Google Ads → DP + Binary Search (LC 1235)
Ad slot assignment maximizes revenue from non-overlapping ad impressions. Each impression has a time window and a bid price. The weighted interval scheduling solution (LC 1235) is the exact algorithm used in offline auction clearing.

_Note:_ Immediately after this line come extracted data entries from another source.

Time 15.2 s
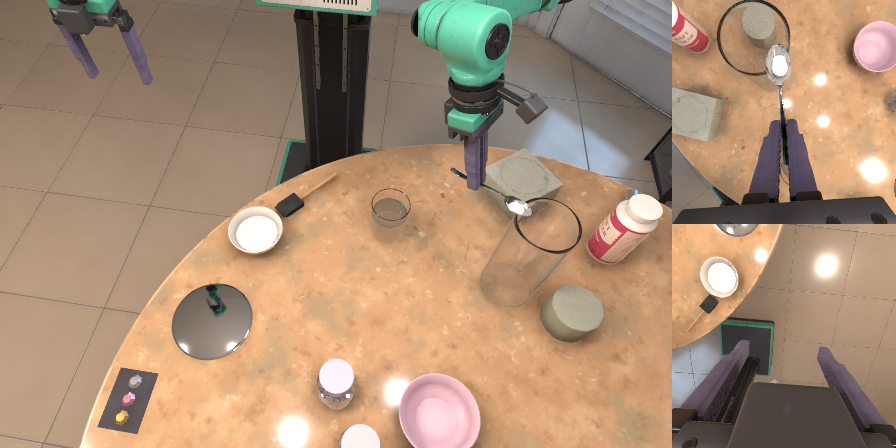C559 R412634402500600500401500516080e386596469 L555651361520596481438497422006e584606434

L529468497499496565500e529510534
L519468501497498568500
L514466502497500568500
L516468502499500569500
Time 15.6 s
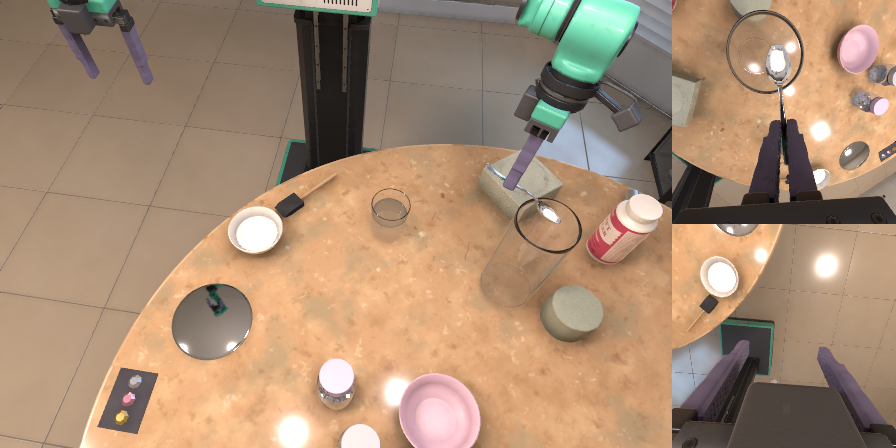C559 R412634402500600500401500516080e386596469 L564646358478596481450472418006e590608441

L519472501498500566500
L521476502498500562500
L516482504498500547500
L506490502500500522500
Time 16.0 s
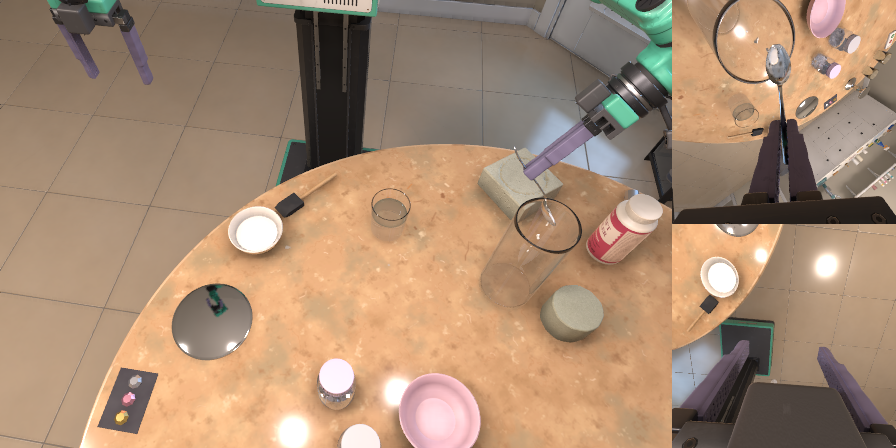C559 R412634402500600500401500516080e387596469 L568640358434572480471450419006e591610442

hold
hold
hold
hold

Online variants (real-time bidding) use relaxed greedy approaches, but the DP+BS solution is the benchmark.
2-Week Sprint Plan
Week 1 — Graphs, Trees, and DP
| Day | Focus | Problems |
|---|---|---|
| 1 | SSSP + Topo sort | LC 743 (Dijkstra), LC 269 (Alien Dict), LC 207 (Course Schedule) |
| 2 | Implicit graph BFS | LC 127 (Word Ladder) — bidirectional BFS optimization |
| 3 | Hard trees | LC 124 (Max Path Sum), LC 236 (LCA) |
| 4 | DP 2D | LC 72 (Edit Distance), LC 1143 (LCS) |
| 5 | DP + Binary Search | LC 1235 (Job Scheduling) |
| 6–7 | Review + mock | Rederive Big-O from scratch; timed 45-min sessions |
Week 2 — Strings, Design, and Advanced Patterns
| Day | Focus | Problems |
|---|---|---|
| 8 | Trie problems | LC 208, LC 212 (Word Search II), LC 642 (Autocomplete) |
| 9 | Monotonic deque | LC 239 (Sliding Window Max) — compare with Session 5 mono-stack |
| 10 | TreeMap intervals | LC 352 (Disjoint Intervals), LC 57 (Insert Interval) |
| 11 | Hard strings | LC 336 (Palindrome Pairs) — 5-case decomposition |
| 12 | Backtracking | LC 51 (N-Queens), LC 79 (Word Search) |
| 13–14 | Full mock interviews | 2 × 45-min sessions; practice deriving Big-O verbally |
Senior-Level Talking Points
Google expects you to derive Big-O from first principles, not just state it. For every solution, walk through the reasoning out loud.
-
On Sliding Window Maximum: “The amortized O(1) per element comes from the observation that each element is pushed onto the deque at most once and popped at most once. The total number of push+pop operations across all n elements is therefore at most 2n, giving O(n) total. The deque size is bounded by k because we evict expired indices.”
-
On Job Scheduling DP+BS: “The DP recurrence is:
dp[i] = max(dp[i-1], dp[pred(i)] + profit[i])wherepred(i)is the latest job ending beforejobs[i].start. Without binary search, findingpred(i)for all i is O(n²) total. Since we sort by end time, the end-time array is sorted — binary search reducespred(i)lookup to O(log n) per job, giving O(n log n) total.” -
On NP-hardness awareness: “If you change Job Scheduling to allow jobs with dependencies (a job can only start after all its prerequisite jobs complete), the problem becomes NP-hard (it generalizes the Scheduling with Precedence Constraints problem). Google interviewers sometimes probe this: ‘What if jobs have dependencies?’ — the correct answer is ‘that’s NP-hard in general; for DAG dependencies, we can add topological ordering, but the weighted variant remains NP-hard.’”
-
On Palindrome Pairs edge case: “The deduplication guard (
cut < lenon Case 2) prevents double-counting the pair where one word is the full reverse of the other. If words are['abc', 'cba'],cut=3in Case 1 andcut=0in Case 2 would both add the pair[1, 0]— the guard avoids this. Stating this explicitly in the interview signals careful case analysis, which Google values highly.” -
On Autocomplete system design escalation: “For a follow-up ‘how do you handle 1 billion distinct queries?’, the in-memory Trie breaks — 1B * avg 10 chars = 10GB, infeasible for a single machine. The solution is a prefix-partitioned Trie cluster: shard by first 2 characters (26² = 676 shards), each shard serves ~1.5M unique prefixes. The
input()API becomes a fan-out to the relevant shard, with a top-k merge step. This maps directly to Google’s Suggest serving infrastructure.” -
On deriving Big-O verbally (Google-specific): “Always trace through the algorithm step by step when explaining complexity: ‘The outer loop runs n times. Inside, the binary search runs O(log n). The dp array update is O(1). So the total is O(n) * O(log n) = O(n log n). The sort at the beginning is also O(n log n), which dominates the DP phase only by a constant, so the overall complexity is O(n log n).’ Google interviewers explicitly check that you can produce this derivation, not just recite the answer.”